A geometry-complete, SE(3)-equivariant vector-quantized autoencoder that tokenizes protein 3D backbones into discrete tokens while preserving orientation and chirality.
Discrete structure tokenizers have become a foundational building block for protein machine learning: by mapping continuous 3D coordinates to a small vocabulary of tokens, they let structure be modeled with the same language-model and generative machinery used for sequence. The quality of these tokenizers—how faithfully a backbone can be reconstructed from its tokens, and how efficiently—directly bounds the performance of everything built on top of them. GCP-VQVAE, from the University of Missouri, is a structure tokenizer designed to be geometry-complete: it preserves both orientation and chirality, properties that simpler invariant encoders can discard.

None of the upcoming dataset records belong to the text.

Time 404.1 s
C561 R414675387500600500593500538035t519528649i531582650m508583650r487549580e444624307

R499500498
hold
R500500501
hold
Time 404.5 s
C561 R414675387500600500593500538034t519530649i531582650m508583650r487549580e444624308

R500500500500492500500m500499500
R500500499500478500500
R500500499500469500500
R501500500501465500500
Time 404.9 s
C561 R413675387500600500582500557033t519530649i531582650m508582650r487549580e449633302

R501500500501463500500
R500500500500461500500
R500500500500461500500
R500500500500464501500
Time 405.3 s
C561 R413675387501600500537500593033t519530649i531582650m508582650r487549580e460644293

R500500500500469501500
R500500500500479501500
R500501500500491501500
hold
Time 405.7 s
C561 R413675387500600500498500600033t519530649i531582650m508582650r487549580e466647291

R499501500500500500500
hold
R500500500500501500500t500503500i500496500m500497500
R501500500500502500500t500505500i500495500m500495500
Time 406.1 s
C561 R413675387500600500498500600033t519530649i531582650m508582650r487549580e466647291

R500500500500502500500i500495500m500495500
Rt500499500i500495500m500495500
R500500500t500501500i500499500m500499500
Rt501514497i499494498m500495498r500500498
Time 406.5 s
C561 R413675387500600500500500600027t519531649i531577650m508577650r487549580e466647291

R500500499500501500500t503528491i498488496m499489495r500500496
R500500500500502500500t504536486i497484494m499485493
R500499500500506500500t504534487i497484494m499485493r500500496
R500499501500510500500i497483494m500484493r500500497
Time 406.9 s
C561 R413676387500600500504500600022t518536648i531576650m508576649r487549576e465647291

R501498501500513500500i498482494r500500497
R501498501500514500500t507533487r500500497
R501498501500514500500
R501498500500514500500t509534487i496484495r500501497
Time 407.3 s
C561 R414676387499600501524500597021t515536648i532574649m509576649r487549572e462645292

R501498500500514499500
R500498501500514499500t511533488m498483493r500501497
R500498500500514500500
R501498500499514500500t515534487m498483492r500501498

The model couples an SE(3)-equivariant GCPNet encoder with a vector-quantized codebook and a Transformer decoder, training the whole system as an autoencoder on 24 million monomer protein backbone structures from the AlphaFold Protein Structure Database. The result is a discrete representation that reconstructs backbones to sub-angstrom accuracy while running hundreds of times faster than prior state-of-the-art tokenizers, with model weights released under an MIT license.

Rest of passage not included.